Het biljartspel kan grofweg verdeeld worden in drie segmenten:
- Carambole
- Pool
- Snooker
Bij biljartvereniging HWH houden wij ons alleen bezig met de carambole variant.
Het carambole-biljartspel wordt gespeeld met drie ballen. Twee van de ballen zijn wit, de derde is rood.
Om tussen de twee witte ballen een onderscheid te maken, is één van de twee gemarkeerd met twee tegenoverliggende zwarte stippen of is één bal volledig geel gekleurd.
Het gangbare biljart heeft een formaat van 2,30 bij 1,15 meter (ook wel 'kleine tafel' genoemd).
Verder heeft iedere speler een keu (stootstok) welke gewoonlijk 140 cm meet en die aan het uiteinde een verstevigde stootdop heeft, de zogenaamde pomerans.
De lengte van de keu is maximaal 150 cm, en gemiddeld weegt hij rond de 500 gram.
Onder het carambole spel zijn ook weer verschillende mogelijkheden.
- Libre , wat tijdens de MWBB competitie wordt gespeeld.

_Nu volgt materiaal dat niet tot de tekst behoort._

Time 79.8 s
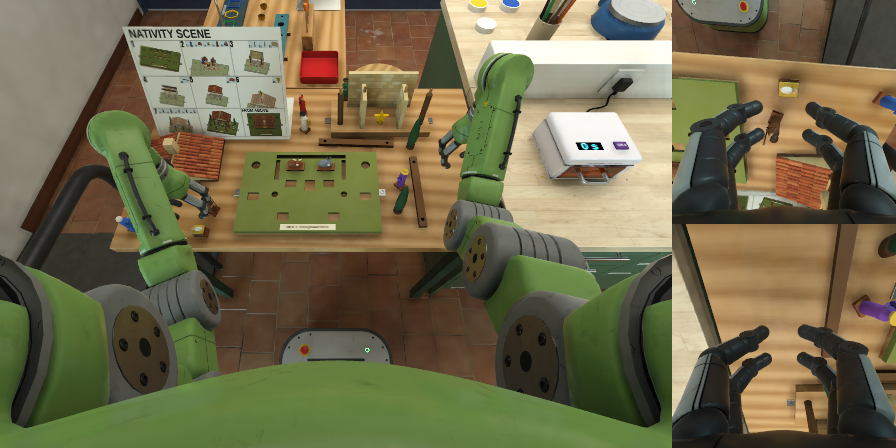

- Bandstoten, wat na de competitie in een onderlinge club competitie wordt gespeeld.
- Driebanden
De eenvoudigste spelsoort is het 'libre' of 'vrijspel'. Er zijn geen restricties, de bedoeling is slechts om met de speelbal beide andere ballen te raken.
Bij het bandstoten is er maar één restrictie: voordat de speelbal de laatste bal raakt moet hij minstens eenmaal een band geraakt hebben.
Bij het driebandenspel moet de speelbal minstens drie banden raken vooraleer de derde bal geraakt wordt.